While the high multiplication of proteins harboring the “HECT, E3 ubiquitin ligase catalytic domain” (IPR035983) was observed in T. coccineum (Table 6) (as is the case in T. cinerariifolium), low multiplication was seen for proteins containing “RCHY, zinc-ribbon” (IPR039512), a domain that is contained in the RING-finger-type E3 ubiquitin ligases (Table 7). These results suggested that genes encoding the HECT-type E3 ubiquitin ligases are multiplied in the T. coccineum genome, while genes encoding the RING-finger-type E3 ubiquitin ligases are not. Investigation of the biological significance of this apparent imbalance in the amplification of E3 ubiquitin ligase-encoding genes awaits further study.
Similarly, genes encoding proteins containing the “Signal transduction histidine kinase, dimerization/ phosphoacceptor domain” (IPR036097) are multiplied in T. cinerariifolium, but not in the T. coccineum genome (Table 8). In planta, histidine kinases are involved in responding to environmental stimuli, including sunlight, plant hormones, and ethylene. A. thaliana ethylene receptor 1 (AtETR1) is a typical gas-induced histidine kinase that possesses both a HATPase (histidine kinase-like ATPase) domain and a REC (phosphoacceptor receiver) domain29. We surveyed the histidine kinase-encoding genes of T. coccineum and T. cinerariifolium for the presence of HATPase and REC domains; data for the number of genes containing each domain are presented as Venn diagrams in Fig. 6A. The number of genes encoding both HATPase and REC domains were 13 and 38 for T. coccineum and T. cinerariifolium, respectively. A molecular phylogenetic tree of the predicted histidine kinase proteins is presented in Fig. 6B; the AtETR1 protein is indicated, as are clusters for the 5 and 4 paralogs found in T. cinerariifolium and T. coccineum, respectively. Comparative analysis detected not only orthologous clusters but also the apparent multiplication of a T. cinerariifolium-specific single-genus cluster (Fig. 6B, green).
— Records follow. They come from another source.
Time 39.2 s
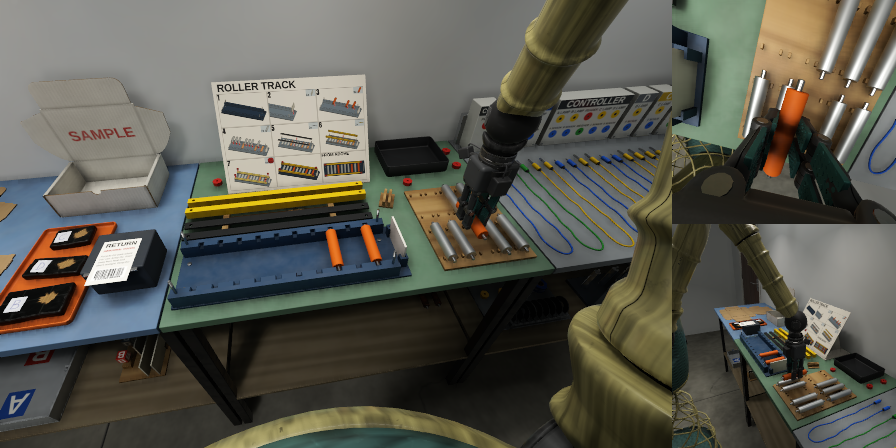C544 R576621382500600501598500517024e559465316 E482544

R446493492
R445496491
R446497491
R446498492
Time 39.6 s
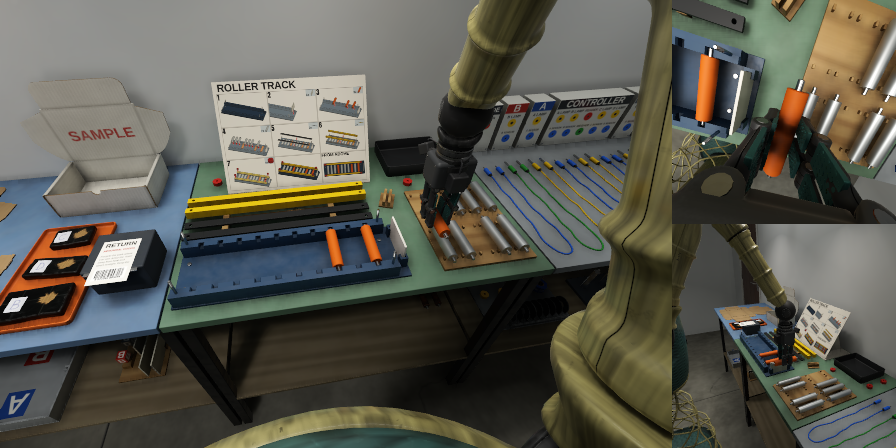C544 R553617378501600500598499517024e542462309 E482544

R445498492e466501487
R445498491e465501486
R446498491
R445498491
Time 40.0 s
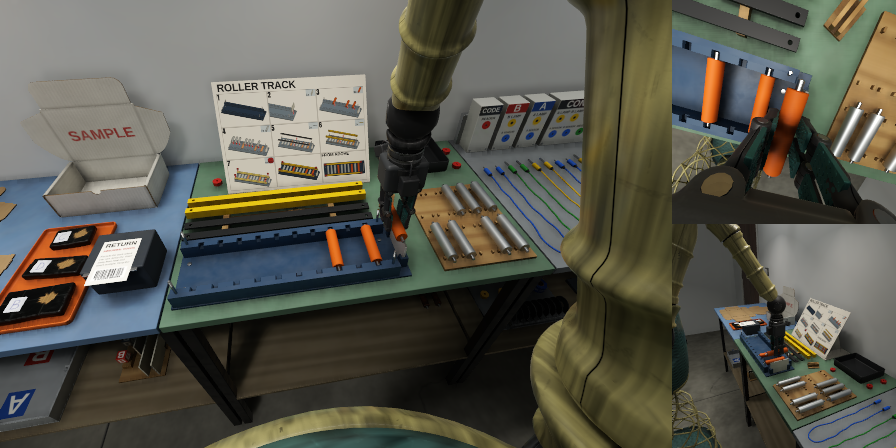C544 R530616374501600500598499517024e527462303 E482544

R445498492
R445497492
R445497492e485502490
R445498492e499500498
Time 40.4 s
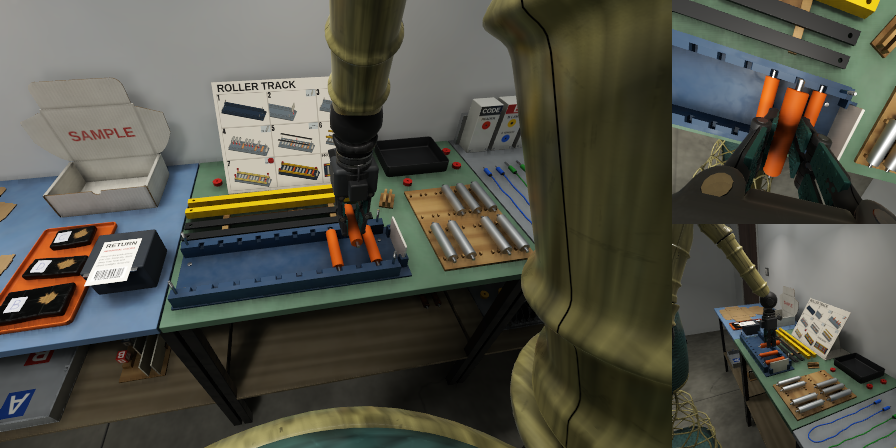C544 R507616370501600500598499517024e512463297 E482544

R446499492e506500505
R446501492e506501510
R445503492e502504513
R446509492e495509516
Our previous study implicated a gas-induced histidine kinase in the VOC-mediated regulation of pyrethrin production in T. cinerariifolium2. The present study also suggested a correlation between the extent of pyrethrin production and the number of histidine kinase proteins in T. cinerariifolium and T. coccineum. These results suggested that T. cinerariifolium have acquired a gas (i.e., VOC) -induced pyrethrin production system via species-specific multiplication of histidine kinase-encoding genes. Investigation of the functional relationship between histidine kinases and VOC-induced pyrethrin production is underway.